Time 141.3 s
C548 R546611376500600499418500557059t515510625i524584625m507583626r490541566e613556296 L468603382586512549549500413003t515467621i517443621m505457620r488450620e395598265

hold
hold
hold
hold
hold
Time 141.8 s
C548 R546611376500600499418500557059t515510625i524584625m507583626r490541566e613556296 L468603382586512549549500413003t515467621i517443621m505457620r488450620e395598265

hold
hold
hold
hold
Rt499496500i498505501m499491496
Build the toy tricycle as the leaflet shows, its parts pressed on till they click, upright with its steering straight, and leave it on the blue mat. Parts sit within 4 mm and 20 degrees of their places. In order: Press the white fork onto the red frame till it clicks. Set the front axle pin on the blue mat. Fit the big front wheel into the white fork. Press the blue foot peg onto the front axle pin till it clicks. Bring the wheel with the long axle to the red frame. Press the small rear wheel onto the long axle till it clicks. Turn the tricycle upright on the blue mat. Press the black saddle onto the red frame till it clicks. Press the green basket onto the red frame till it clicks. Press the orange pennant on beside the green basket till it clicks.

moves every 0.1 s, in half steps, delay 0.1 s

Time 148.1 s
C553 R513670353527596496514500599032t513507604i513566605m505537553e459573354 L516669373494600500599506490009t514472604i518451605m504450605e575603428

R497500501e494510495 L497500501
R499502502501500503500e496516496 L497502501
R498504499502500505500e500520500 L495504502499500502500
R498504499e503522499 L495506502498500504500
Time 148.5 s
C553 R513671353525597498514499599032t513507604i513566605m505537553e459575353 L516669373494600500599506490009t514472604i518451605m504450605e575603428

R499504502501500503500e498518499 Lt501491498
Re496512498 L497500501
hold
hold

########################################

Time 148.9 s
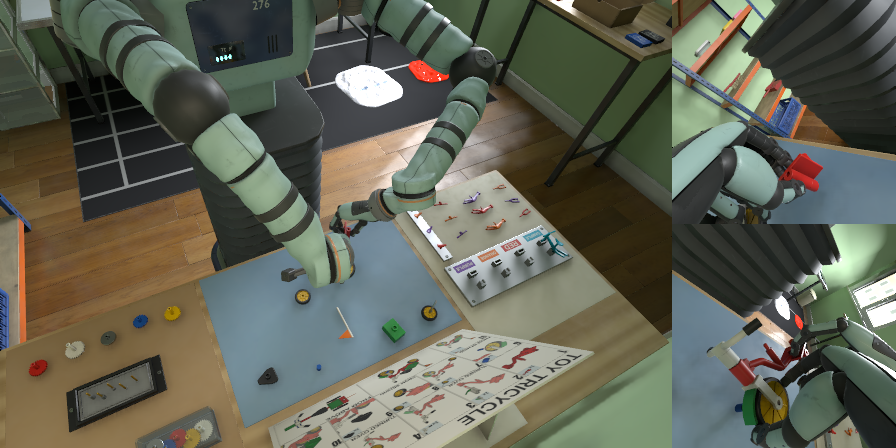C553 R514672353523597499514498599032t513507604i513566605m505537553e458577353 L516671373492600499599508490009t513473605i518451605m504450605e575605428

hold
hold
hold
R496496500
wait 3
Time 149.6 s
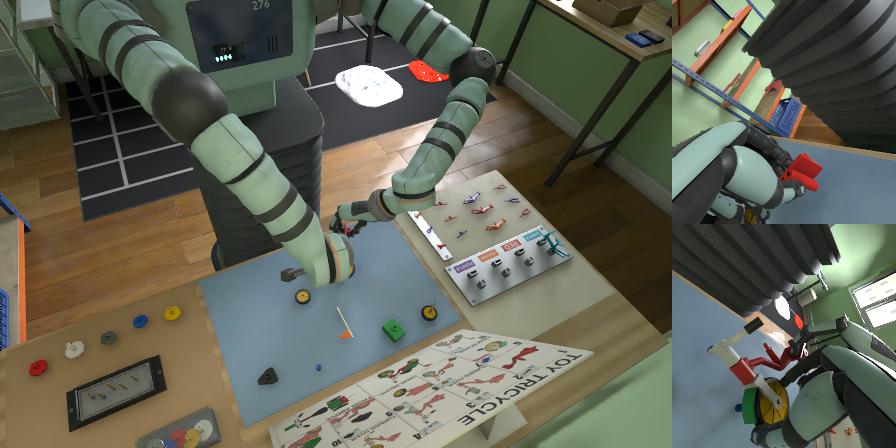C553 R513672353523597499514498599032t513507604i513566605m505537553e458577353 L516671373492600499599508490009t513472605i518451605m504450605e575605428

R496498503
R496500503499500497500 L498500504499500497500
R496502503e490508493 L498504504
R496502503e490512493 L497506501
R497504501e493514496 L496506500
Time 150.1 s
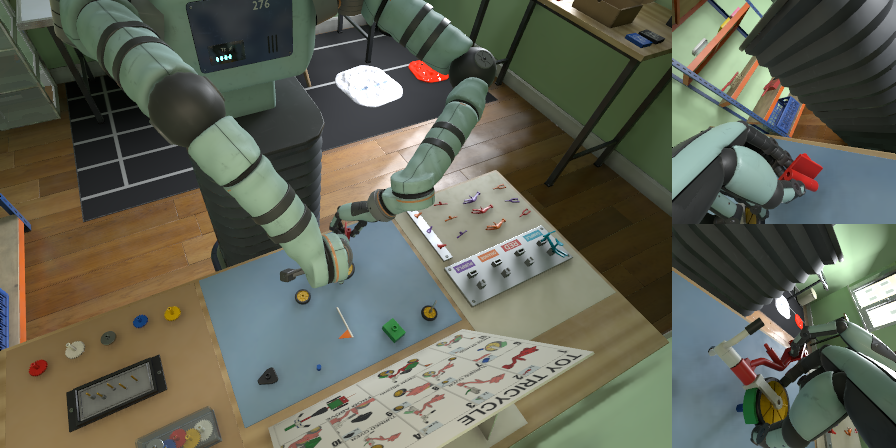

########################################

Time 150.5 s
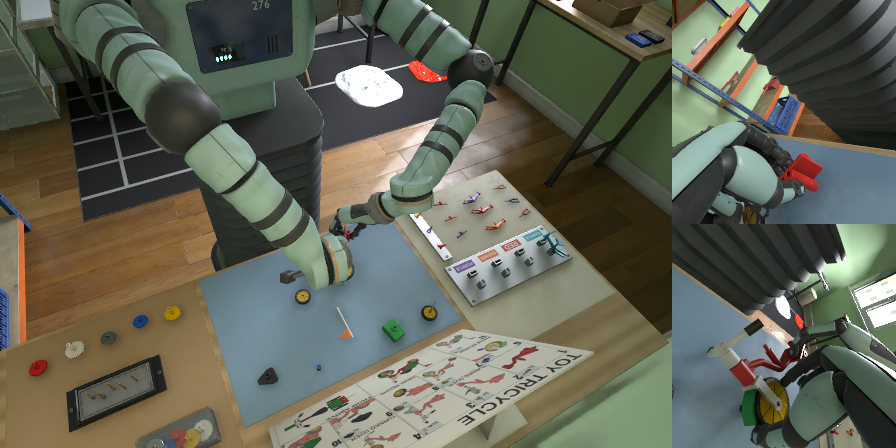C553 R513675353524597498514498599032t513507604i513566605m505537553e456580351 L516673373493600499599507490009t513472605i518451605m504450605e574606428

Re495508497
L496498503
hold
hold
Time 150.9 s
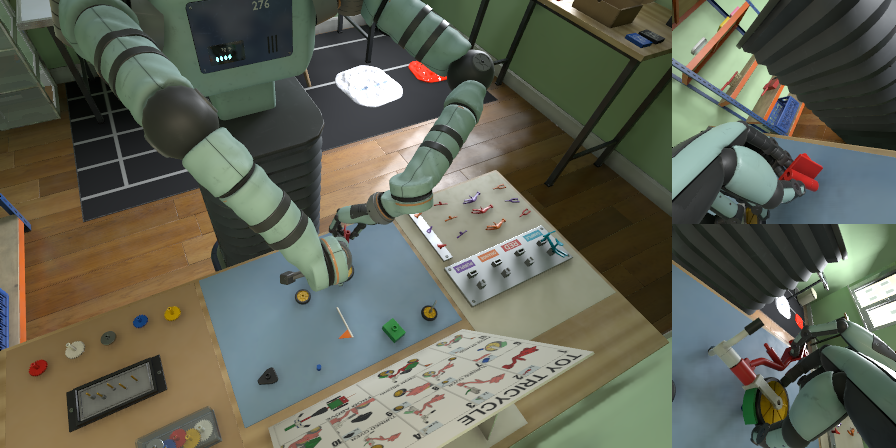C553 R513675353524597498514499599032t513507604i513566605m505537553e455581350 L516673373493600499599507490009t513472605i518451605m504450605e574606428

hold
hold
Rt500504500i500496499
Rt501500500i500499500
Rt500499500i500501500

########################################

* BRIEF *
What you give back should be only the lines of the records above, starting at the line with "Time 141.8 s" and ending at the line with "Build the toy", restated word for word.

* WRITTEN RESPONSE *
Time 141.8 s
C548 R546611376500600499418500557059t515510625i524584625m507583626r490541566e613556296 L468603382586512549549500413003t515467621i517443621m505457620r488450620e395598265

hold
hold
hold
hold
Rt499496500i498505501m499491496
Build the toy tricycle as the leaflet shows, its parts pressed on till they click, upright with its steering straight, and leave it on the blue mat. Parts sit within 4 mm and 20 degrees of their places. In order: Press the white fork onto the red frame till it clicks. Set the front axle pin on the blue mat. Fit the big front wheel into the white fork. Press the blue foot peg onto the front axle pin till it clicks. Bring the wheel with the long axle to the red frame. Press the small rear wheel onto the long axle till it clicks. Turn the tricycle upright on the blue mat. Press the black saddle onto the red frame till it clicks. Press the green basket onto the red frame till it clicks. Press the orange pennant on beside the green basket till it clicks.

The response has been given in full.